'BUG: soft lockup' after lvm or lvm+encrypt install when using 'kvm -drive'

Bug #221032 reported by Jamie Strandboge
4
Affects Status Importance Assigned to Milestone
kvm (Ubuntu)
Fix Released
High
Tim Gardner

Bug Description

Using Ubuntu Server iso for amd64 [20080423.2] from http://iso.qa.ubuntu.com/qatracker/info/1612, I get the attached screenshot after installing lvm+encrypt. After entering the LUKS passphrase, I get:

[ 0.000000] BUG: soft lockup - CPU#0 stuck for 11s [lvm:2228]
[ 0.000000] BUG: soft lockup - CPU#1 stuck for 11s [udevd:2230]

over and over again. I used kvm created with virt-manager with 128M Ram, 1G non-preallocated disk, Ubuntu/Hardy, and 2 vcpus.
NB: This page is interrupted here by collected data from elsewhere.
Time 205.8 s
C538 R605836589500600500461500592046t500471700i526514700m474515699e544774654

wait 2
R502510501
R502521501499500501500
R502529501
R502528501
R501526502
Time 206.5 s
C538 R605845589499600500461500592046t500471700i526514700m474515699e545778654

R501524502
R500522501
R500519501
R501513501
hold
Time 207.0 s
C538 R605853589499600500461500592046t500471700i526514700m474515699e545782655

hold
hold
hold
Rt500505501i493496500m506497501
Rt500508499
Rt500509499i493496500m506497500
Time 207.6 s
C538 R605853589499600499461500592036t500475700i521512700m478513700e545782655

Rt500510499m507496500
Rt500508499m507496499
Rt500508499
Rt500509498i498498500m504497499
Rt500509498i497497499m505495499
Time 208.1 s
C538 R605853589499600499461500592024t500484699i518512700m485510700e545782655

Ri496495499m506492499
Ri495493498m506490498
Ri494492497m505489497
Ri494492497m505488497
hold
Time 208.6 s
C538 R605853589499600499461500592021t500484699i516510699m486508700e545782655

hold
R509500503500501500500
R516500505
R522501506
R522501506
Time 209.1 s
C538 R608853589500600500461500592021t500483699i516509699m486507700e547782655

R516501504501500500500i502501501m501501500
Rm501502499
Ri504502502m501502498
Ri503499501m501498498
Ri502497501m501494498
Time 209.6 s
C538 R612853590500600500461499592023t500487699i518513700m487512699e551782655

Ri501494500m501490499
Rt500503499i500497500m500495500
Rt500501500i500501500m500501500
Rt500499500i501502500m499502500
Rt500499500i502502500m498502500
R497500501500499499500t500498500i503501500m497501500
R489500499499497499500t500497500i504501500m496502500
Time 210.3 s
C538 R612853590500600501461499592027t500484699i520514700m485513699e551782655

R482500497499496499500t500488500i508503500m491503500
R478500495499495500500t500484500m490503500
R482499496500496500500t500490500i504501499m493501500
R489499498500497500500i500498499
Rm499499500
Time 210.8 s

This also affects a regular 'lvm' install when using the above configuration.

Revision history for this message
Jamie Strandboge (jdstrand) wrote :
Revision history for this message
Jamie Strandboge (jdstrand) wrote :

Reproduced again with the above configuration. Also tried with 2 vcpus, 256MB, 4G disk: same error. For completeness, my LUKS password was 'foo' and answered 'yes' to using weak encryption.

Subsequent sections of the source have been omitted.